Il logo (foto Movimento 24 agosto) ndr.
di Redazione

MONTE SANT'ANGELO (FG), 29 OTT. a cura di Donata dei Nobili.
Tra i fondatori del movimento politico 24 agosto di Pino Aprile, ci sono molti pugliesi e molti di loro sono della provincia di Foggia. Gli aderenti al movimento sono uomini e donne del Sud e hanno più di quarant'anni; appartengono al ceto medio; provengono dal mondo delle professioni liberali, dell'università e della scuola; hanno un livello culturale medio-alto; leggono giornali, riviste e libri; preferiscono vivere nelle città di provincia; la loro religione è prevalentemente cattolica; si occupano di storia, di economia, di letteratura, di ambiente, di salute e di servizi alla persona; molti sono impegnati nel mondo del volontariato; hanno   una dettagliata conoscenza storica e buone abilità politiche, ma non amano la politica tradizionale.
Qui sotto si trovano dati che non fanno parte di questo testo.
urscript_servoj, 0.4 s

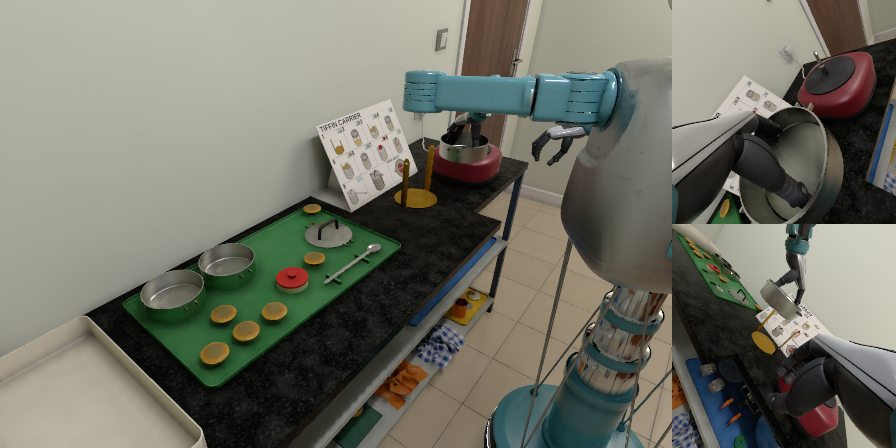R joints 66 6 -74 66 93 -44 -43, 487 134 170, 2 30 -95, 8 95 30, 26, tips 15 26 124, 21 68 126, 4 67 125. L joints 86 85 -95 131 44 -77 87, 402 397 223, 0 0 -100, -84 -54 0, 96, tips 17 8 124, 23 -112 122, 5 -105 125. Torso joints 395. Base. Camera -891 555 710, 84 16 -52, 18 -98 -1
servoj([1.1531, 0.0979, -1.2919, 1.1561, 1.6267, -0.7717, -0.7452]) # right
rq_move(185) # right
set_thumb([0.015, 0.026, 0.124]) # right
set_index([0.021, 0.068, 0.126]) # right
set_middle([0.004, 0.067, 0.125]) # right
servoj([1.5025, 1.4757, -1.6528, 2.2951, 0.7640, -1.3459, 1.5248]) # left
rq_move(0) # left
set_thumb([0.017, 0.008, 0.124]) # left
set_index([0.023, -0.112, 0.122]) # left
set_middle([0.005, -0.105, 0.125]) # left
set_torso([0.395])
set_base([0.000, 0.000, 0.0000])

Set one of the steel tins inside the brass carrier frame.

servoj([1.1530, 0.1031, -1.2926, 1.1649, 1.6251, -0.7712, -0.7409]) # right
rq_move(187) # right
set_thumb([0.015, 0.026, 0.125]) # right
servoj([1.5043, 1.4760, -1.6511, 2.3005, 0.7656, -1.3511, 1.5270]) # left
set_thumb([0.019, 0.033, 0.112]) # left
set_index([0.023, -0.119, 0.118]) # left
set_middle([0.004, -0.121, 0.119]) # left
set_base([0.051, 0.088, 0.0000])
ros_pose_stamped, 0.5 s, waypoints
Nel passato, hanno votato partiti di centro e di sinistra, anche se, in quest'ultimo periodo, ingrossano le file dei non votanti.  E' questa la composizione sociopolitica della nascente forza politica. Sono loro i meridionalisti che hanno raccolto il seme politico-organizzativo,  posato il 24 agosto nel parco della Grancia di Potenza, germogliato e ramificato nei diversi gruppi sociali di tutte le città meridionali.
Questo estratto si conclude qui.